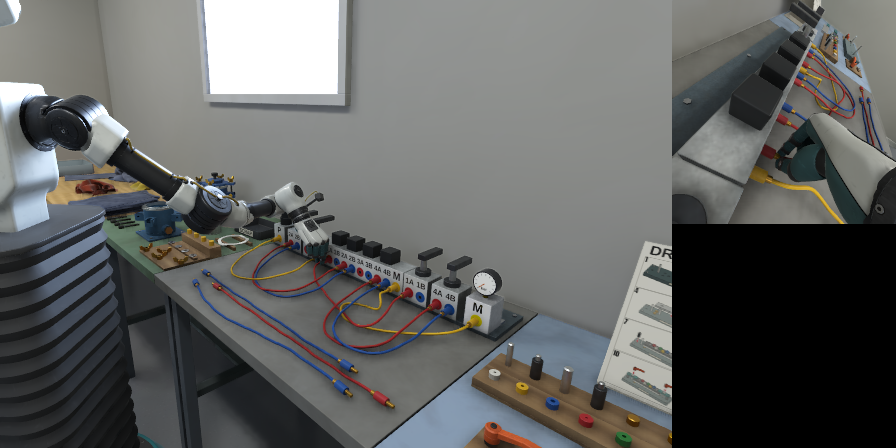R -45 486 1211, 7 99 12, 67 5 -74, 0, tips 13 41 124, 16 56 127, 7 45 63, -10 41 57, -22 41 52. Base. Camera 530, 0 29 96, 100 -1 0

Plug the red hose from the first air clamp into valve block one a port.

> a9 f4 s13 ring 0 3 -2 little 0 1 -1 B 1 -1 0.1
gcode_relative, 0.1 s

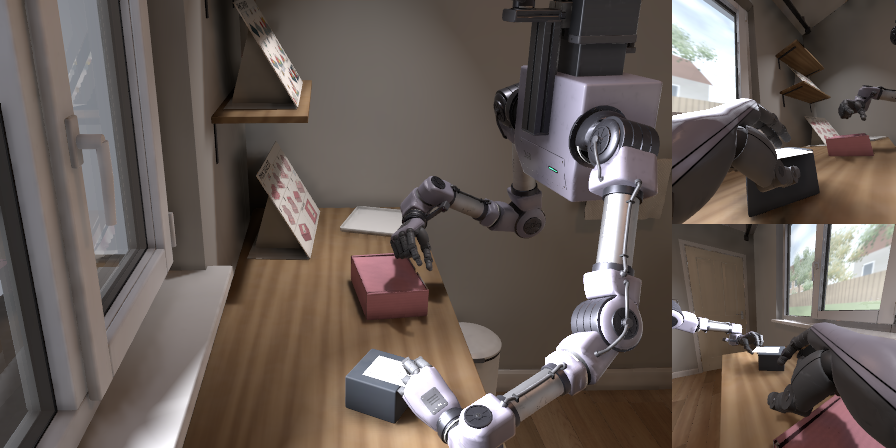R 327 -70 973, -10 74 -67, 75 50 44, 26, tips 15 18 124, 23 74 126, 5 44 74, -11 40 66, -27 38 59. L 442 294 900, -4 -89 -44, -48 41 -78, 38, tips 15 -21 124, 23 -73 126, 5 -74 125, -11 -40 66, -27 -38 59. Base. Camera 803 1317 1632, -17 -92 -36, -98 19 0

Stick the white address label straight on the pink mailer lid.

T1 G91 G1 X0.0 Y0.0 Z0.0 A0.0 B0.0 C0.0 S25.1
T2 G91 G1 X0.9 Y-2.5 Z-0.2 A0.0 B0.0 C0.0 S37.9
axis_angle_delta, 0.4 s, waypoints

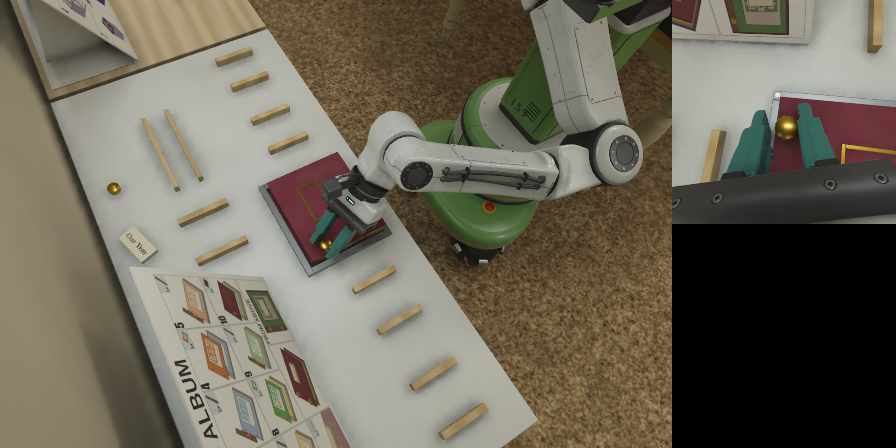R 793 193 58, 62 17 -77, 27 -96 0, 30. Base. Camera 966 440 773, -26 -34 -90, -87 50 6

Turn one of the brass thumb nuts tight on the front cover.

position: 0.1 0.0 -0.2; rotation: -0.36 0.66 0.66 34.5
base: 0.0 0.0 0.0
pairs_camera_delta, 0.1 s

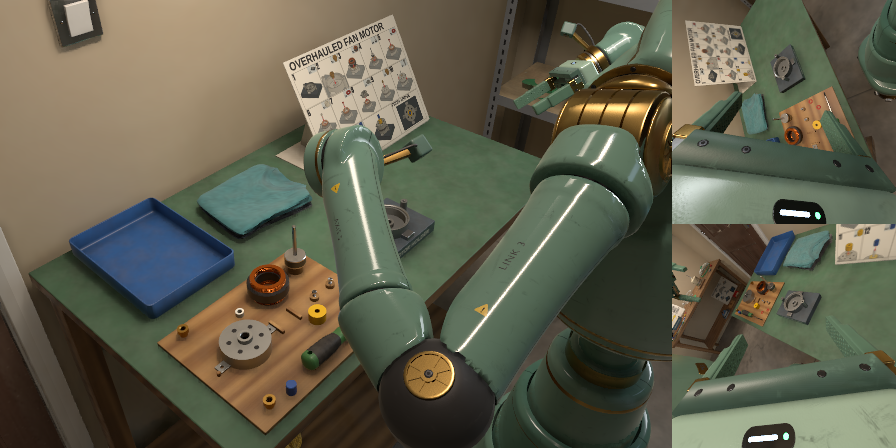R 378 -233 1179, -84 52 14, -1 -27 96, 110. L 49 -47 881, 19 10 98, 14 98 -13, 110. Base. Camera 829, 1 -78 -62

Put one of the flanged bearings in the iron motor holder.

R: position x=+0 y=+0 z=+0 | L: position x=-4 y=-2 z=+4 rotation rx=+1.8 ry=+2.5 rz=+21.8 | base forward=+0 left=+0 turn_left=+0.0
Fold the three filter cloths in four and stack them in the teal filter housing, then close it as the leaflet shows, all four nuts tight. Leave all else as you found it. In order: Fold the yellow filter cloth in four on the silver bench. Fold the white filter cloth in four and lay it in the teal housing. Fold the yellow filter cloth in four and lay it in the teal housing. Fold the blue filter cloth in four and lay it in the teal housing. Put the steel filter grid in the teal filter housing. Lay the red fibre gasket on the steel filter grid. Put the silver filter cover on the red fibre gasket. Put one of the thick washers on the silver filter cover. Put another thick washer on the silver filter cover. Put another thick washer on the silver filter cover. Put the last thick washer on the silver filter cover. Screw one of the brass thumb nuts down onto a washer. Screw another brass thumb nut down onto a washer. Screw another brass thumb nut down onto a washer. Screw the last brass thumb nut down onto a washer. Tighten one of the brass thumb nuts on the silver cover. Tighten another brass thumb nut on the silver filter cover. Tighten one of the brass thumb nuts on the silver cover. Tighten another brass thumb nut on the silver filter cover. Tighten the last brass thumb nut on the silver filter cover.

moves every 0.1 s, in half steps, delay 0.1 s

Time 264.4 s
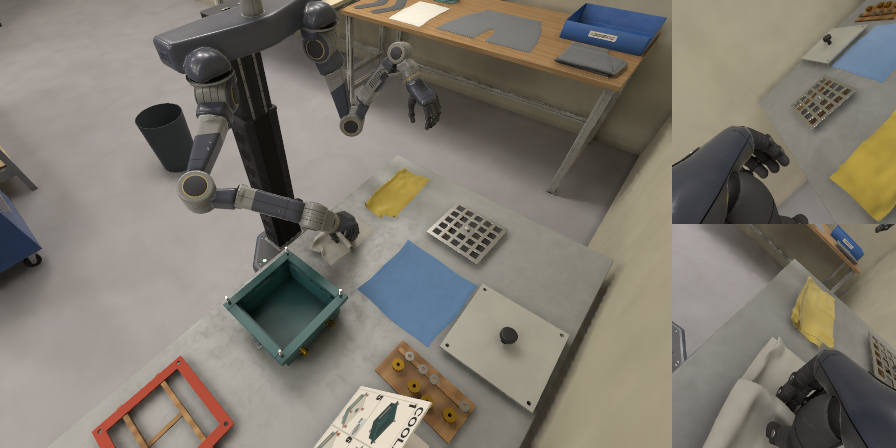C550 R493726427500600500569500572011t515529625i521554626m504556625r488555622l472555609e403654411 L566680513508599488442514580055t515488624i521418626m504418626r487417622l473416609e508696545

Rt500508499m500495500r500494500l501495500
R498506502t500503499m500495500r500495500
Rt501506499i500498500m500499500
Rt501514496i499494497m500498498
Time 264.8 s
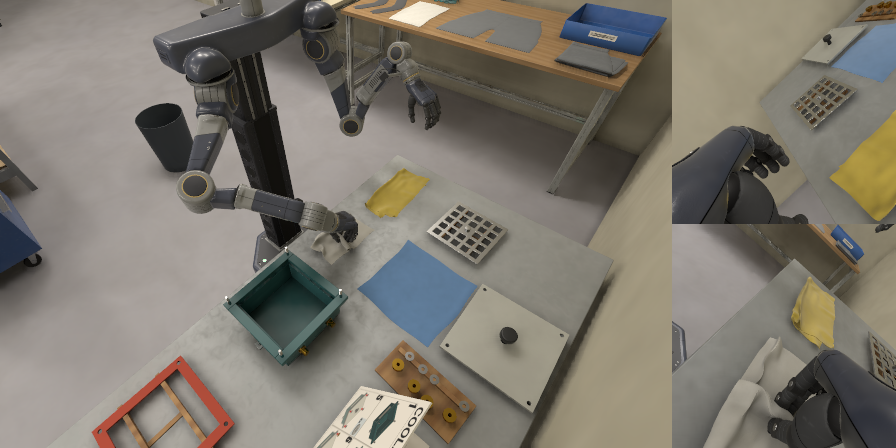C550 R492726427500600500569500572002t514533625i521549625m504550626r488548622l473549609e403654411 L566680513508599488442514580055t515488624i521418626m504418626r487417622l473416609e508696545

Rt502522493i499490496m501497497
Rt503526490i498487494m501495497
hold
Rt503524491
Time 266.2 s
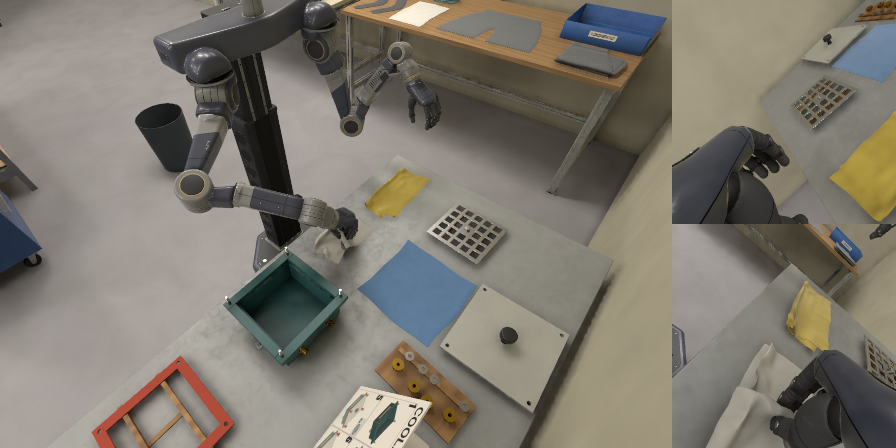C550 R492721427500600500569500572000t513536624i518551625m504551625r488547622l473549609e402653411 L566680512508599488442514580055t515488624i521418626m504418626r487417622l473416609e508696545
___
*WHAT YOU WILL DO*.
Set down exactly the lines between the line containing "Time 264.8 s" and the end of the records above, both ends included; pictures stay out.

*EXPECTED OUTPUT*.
Time 264.8 s
C550 R492726427500600500569500572002t514533625i521549625m504550626r488548622l473549609e403654411 L566680513508599488442514580055t515488624i521418626m504418626r487417622l473416609e508696545

Rt502522493i499490496m501497497
Rt503526490i498487494m501495497
hold
Rt503524491
Time 266.2 s
C550 R492721427500600500569500572000t513536624i518551625m504551625r488547622l473549609e402653411 L566680512508599488442514580055t515488624i521418626m504418626r487417622l473416609e508696545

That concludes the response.